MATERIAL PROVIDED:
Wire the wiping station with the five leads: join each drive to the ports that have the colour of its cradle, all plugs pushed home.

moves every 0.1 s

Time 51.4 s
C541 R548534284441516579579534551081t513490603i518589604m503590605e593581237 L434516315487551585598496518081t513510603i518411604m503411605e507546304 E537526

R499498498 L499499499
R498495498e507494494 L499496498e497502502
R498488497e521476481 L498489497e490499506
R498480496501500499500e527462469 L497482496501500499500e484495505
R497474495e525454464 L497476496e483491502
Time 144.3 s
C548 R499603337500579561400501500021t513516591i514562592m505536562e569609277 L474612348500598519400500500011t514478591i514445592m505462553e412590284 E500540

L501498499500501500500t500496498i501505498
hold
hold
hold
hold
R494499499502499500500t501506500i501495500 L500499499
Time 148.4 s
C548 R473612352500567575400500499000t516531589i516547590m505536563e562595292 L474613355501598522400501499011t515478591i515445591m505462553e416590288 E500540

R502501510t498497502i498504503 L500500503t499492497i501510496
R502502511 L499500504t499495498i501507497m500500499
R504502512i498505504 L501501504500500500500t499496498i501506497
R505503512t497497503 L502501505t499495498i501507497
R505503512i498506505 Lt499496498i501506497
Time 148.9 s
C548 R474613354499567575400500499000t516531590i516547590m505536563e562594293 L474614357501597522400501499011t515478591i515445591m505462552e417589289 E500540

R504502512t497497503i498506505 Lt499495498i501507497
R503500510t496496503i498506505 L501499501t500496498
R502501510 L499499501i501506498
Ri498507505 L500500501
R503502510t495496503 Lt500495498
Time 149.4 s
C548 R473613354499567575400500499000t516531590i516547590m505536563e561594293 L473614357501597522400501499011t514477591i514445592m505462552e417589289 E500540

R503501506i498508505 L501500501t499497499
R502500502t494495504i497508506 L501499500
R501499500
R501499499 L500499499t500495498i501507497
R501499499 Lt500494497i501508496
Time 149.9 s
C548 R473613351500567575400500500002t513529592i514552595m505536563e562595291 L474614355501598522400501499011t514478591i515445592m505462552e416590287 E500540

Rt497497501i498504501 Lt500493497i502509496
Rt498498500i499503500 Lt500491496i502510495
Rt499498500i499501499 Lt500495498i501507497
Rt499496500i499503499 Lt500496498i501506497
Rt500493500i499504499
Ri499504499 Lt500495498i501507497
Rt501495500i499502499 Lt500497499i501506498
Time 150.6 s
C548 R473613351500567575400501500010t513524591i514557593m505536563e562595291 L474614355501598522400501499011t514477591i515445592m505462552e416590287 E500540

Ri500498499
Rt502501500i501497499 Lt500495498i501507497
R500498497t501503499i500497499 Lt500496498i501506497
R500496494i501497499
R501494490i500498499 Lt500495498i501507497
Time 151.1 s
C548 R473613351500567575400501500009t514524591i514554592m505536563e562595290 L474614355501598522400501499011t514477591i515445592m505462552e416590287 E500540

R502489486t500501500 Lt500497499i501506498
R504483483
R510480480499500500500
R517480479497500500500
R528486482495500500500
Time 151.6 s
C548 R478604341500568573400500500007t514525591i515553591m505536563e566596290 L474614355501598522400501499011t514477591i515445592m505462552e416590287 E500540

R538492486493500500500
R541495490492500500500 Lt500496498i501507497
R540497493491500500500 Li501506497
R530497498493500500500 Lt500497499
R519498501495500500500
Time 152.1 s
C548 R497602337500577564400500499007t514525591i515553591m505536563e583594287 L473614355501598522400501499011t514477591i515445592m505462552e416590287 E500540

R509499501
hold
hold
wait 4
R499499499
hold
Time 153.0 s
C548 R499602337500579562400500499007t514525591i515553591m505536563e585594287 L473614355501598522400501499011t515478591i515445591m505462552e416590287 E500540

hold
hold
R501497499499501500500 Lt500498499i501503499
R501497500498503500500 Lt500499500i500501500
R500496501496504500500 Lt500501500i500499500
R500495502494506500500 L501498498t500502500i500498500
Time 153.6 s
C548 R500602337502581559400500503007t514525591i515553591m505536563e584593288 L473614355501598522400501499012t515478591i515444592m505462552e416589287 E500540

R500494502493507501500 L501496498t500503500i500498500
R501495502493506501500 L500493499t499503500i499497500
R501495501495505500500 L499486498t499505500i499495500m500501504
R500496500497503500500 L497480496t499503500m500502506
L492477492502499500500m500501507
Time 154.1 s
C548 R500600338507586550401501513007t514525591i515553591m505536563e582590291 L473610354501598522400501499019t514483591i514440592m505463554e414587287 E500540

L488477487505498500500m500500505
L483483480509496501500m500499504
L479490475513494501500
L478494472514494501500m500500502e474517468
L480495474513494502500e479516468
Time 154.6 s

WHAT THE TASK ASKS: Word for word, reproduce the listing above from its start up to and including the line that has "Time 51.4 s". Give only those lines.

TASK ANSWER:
Wire the wiping station with the five leads: join each drive to the ports that have the colour of its cradle, all plugs pushed home.

moves every 0.1 s

Time 51.4 s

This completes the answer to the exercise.